This is the headline to an article by Jonathan Wynne-Jones in Saturday’s Daily Telegraph. Jonathan says the most telling thing about Mary Glasspool’s consecration is the lack of reaction to it. This is in stark contrast to the headlines greeting Gene Robinson’s consecration and the furious, angry reaction from Anglican conservatives. Back then:
“African bishops condemned his consecration as “demonic” and evangelicals in the Church of England warned that it would cause an irreparable split.”
Mary’s consecration will barely register on the news agendas of most countries, demonstrating more clearly that the liberals have won the battle over the place of gay clergy in the Church, says Jonathan. Life has gone on and the repeated threats that there are now two separate Anglican Communions, the Episcopal Church is no longer Christian, and that we are irreparably split. The threats have come to nothing.
Peter Jensen, the Archbishop of Sydney, says: “With the election of the Reverend Mary Glasspool … the Anglican Communion reaches another decisive moment.” Yet another decisive moment – and, says Jonathan, another yellow card but never a red.
In his manifesto, Bishop Jack Spong wrote: “The battle is over. The victory has been won. There is no reasonable doubt as to what the final outcome of this struggle will be. Homosexual people will be accepted as equal, full human beings, who have a legitimate claim on every right that both church and society have to offer any of us. Homosexual marriages will become legal, recognized by the state and pronounced holy by the church.” Jonathan says he’s right.
It isn’t simply that the storm that erupted at the time of Gene Robinson’s election is blowing itself out. In the 7 years since Bishop Gene’s election and consecration, global dynamics in relation to human sexuality have changed dramatically while the Anglican Communion has continued to obsess itself with the rights and wrongs of being gay.
In an article in today’s Times, Ruth Gledhill says the infighting over homosexuality means that for the 77 million Anglicans worldwide, more important than the Resurrection, the Crucifixion, the Virgin Birth and the Trinity is what one person does in bed with another. The lines of Christian belief, in the Anglican world at least, have been redrawn around a battle over gay rights that, in the secular world, ended years ago.
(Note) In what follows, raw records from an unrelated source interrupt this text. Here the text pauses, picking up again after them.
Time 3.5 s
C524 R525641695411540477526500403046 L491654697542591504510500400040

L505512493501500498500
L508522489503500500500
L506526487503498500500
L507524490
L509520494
What Ruth says is true in the UK and other liberal western democracies but not in Africa and many other parts of the world. But in other countries, change is happening and it is change in a liberal direction – the failure of the Ugandan Bill is symbolic of the old order trying to destroy nascent LGBT movements and voices and failing. The failure will be repeated across Africa and groups expand and become more visible, the anti-homosexual culture will be changed.
Ruth says that many of the thousands of young people who never go to church in the UK but who are nominally baptised Anglicans cannot remember a time when sodomy was a criminal offence. If the Liberal Democrats and the Conservatives can form some sort of coalition in Britain, surely the liberals and conservatives in the Christian world can bring new leadership to the Anglican morass. They must put their differences behind them, for the sake of God, themselves and the common good.
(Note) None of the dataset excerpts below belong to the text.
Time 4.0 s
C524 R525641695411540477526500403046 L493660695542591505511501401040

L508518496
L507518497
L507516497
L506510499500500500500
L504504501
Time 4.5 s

Jonathan and Ruth both recognise a reality which at present eludes many conservative Anglicans, obsessed with fighting, in Africa, what they believe is a demonic anti-Christian manifestation. In the UK, conservatives have been holding the church to ransom over LGBT people and women bishops.
The outcome will be a great challenge to the beliefs of many who have understood themselves to be faithful, orthodox, committed Christians and Anglicans. Whilst trying to be open and generous to them, I also have no doubt that a church with women bishops and open, partnered, LGBT priests and bishops, is where God has been leading us for many years.